Medan Tertinggi Covid-19 di Sumut, Cluster Isolation Dinilai Belum Efektif

MEDAN, SUMUTPOS.CO – Kota Medan masih menjadi epicentrum penyebaran Coronavirus Disease 2019 (Covid-19) di Sumatera Utara. Terbukti, angka pasien terjangkit Covid-19 di Kota Medan jauh melebihi angka penyebaran di 32 kabupaten/kota lainnya di Sumatera Utara.

Sejumlah pihak pun mulai mengkritisi akan efektifitas program cluster isolation yang diatur dalam Perwal No.11/2020 tentang karantina kesehatan dalam rangka percepatan penanganan Covid-19 di Kota Medan, Salahsatunya dari wakil rakyat di Kota Medan.

Ketua Fraksi PDIP DPRD Kota Medan, Robi Barus SE, menyatakan hingga saat ini Perwal No. 11 tahun 2020 belum efektif menekan angka penyebaran Covid-19 di Kota Medan. Padahal dalam Perwal diatur bagaimana proses cluster isolation dan penggunaan masker di luar rumah.

“Itu bukti bahwa pelaksanaan cluster isolation belum berjalan maksimal. Masyarakat masih menemukan adanya keluarga PDP yang bisa beraktifitas di luar rumah. Padahal keluarga serumah dengan PDP harusnya otomatis menjadi ODP. Menurut Perwal, ODP harus sudah dikarantina di rumah dengan pengawasan ketat dari gugus tugas,” ucap Robi kepada Sumut Pos, Kamis (14/5).

Fakta itu menunjukkan lemahnya pengawasan Perwal yang mengatur tentang cluster isolation.

Pemko Medan juga dinilai tidak transparan mengenai data warga warga yang sedang karantina rumah. “Bukan untuk dikucilkan, tetapi agar masyarakat dapat saling mendukung satu sama lain. Yang sehat melindungi diri dan mendukung yang dikarantina. Sedangkan yang dikarantina menjaga diri, agar tidak berpotensi menularkan kepada yang sehat,” ujarnya.

Menurut Robi, bila pendataan dilakukan dengan baik, maka masyarakat dapat saling mengawasi satu sama lain.

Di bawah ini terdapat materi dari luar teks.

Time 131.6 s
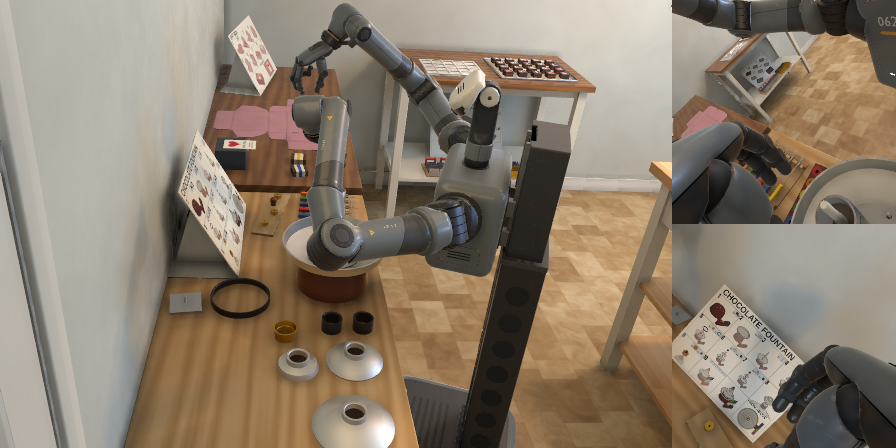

“Perwal itu mengatur bahwa semua yang dikarantina di rumah akan dibiayai kebutuhan hidupnya oleh Gugus Tugas Kota Medan, serta diawasi pergerakannya. Persoalannya, apakah itu sudah berjalan?” katanya.

Selain itu, adanya razia masker di lapangan yang menahan KTP para pelanggar selama 3 hari di kantor Satpol PP Kota Medan, juga dinilai belum efektif meningkatkan kemauan masyarakat untuk menggunakan masker secara signifikan.

“Sanksinya hanya sanksi administratif, jadi kurang memberi efek jera. Intinya, Pemko Medan harus mampu menyediakan masker kepada seluruh masyarakat Kota Medan. Pemerintah juga harus bisa membayar biaya hidup masyarakat yang dikarantina. Tingkatkan pengawasan kepada yang dikarantina, termasuk soal social distancing yang masih banyak dilanggar di lapangan,” tutupnya.

Cukup Efektif

Sekretaris GTPP Covid-19 Kota Medan sekaligus Kepala Badan Penanggulangan Bencana Daerah (BPBD) Kota Medan, Arjuna Sembiring, mengatakan pihaknya masih terus melakukan langkah-langkah untuk meminimalisir perkembangan Covid-19 di Kota Medan.

“Penekanan penggunaan masker, cluster isolation, dan semua hal lainnya masih kita lakukan. Kami rasa itu cukup efektif. Hanya saja karena baru berjalan, jadi belum terlihat secara signifikan,” tuturnya.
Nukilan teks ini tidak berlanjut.